CHANG: Interesting. OK. So on this idea of catch-up, you know, in the U.K., they're delaying the second round of shots in order to give the first dose of the vaccine to as many people as possible. I know that you have proposed doing the same thing here, but the Food and Drug Administration said yesterday they do not support that approach without more data. So I'm curious. How would you propose that we study that to figure out quickly if it's worthwhile to just spread out the first dose, you know, more widely?
JHA: Yeah. Given the crisis situation we're in, given that there's a new variant now identified in six states and likely spreading quickly across the U.S., it is absolutely essential that we get vaccines out very, very quickly, particularly to high-risk Americans. So that's why many of us are proposing that we get the first shot out immediately. Take the whole 40 million doses or so that we have, most of which are sitting in freezers, and get them into people's arms and then follow up.

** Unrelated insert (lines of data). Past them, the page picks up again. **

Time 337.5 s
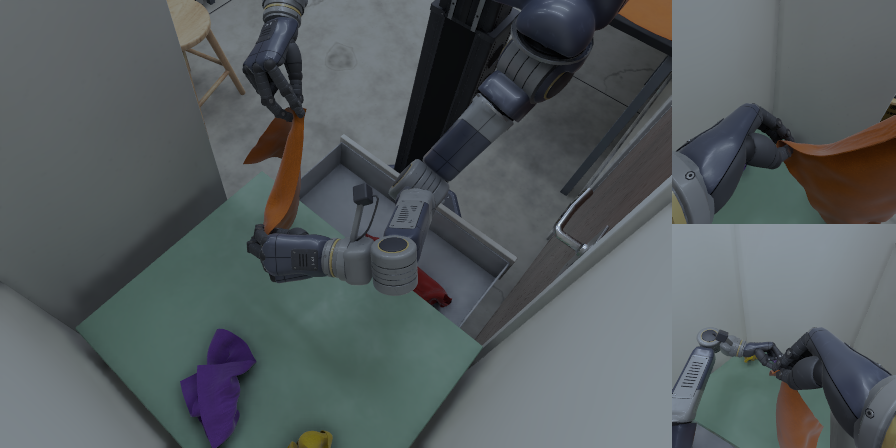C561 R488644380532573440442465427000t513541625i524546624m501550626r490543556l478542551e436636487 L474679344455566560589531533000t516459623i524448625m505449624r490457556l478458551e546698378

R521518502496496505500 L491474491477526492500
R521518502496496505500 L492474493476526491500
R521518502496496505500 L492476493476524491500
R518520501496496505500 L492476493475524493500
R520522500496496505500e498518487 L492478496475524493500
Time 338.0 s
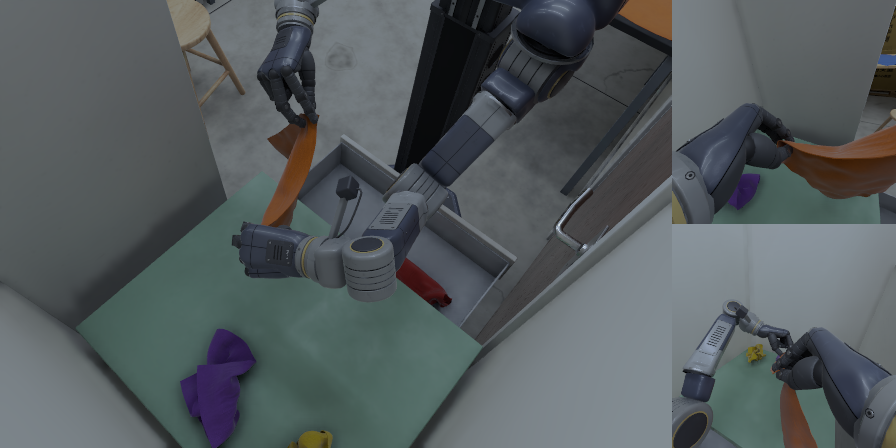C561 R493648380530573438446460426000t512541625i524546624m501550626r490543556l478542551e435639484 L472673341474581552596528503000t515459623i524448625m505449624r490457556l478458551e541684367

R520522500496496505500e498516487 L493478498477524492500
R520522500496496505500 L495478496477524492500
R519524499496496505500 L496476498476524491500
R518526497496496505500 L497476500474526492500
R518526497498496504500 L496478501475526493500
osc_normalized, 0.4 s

I think we can study it. We have health care workers, for instance, who've gotten their first shot. We could do randomized trials in hospitals and have some of them get their second dose immediately, and others can wait. We can do - we can look at the U.K. experience. U.K. is doing one shot and waiting on the second. There's lots of ways of generating more data to make people more comfortable with this strategy.
CHANG: Interesting. Well, you know, we spoke with a hospital leader in Chicago last week who said many of her health care workers were hesitant to get the vaccine but that others who don't qualify right now for a vaccine want their shots now. Do you think that this tiered system that is giving health care workers and those in long-term care facilities first priority - do you think that tiered system is working? Or do you think there should have been more of a mass vaccination program for anyone who wants one?
JHA: Yeah. So I think we should have had a broader approach. I mean, I - look. I'm very supportive of the idea of frontline health care workers being among the first people to get it. But we should have had a clear contingency plan that if some chunk of people did not want it that we would move immediately to other high-risk people. I mean, there are a lot of Americans in their 70s and 80s, incredibly high-risk, who are not getting vaccinated right now. And while - and we have vaccines sitting around. So, yes, I think we should have taken a more comprehensive approach and made sure that we could get vaccines out to other people if that first group was hesitant at all.
CHANG: Dr. Ashish Jha is the dean of Brown University's School of Public Health.
Thank you very much for joining our show today.
JHA: Thank you so much for having me on.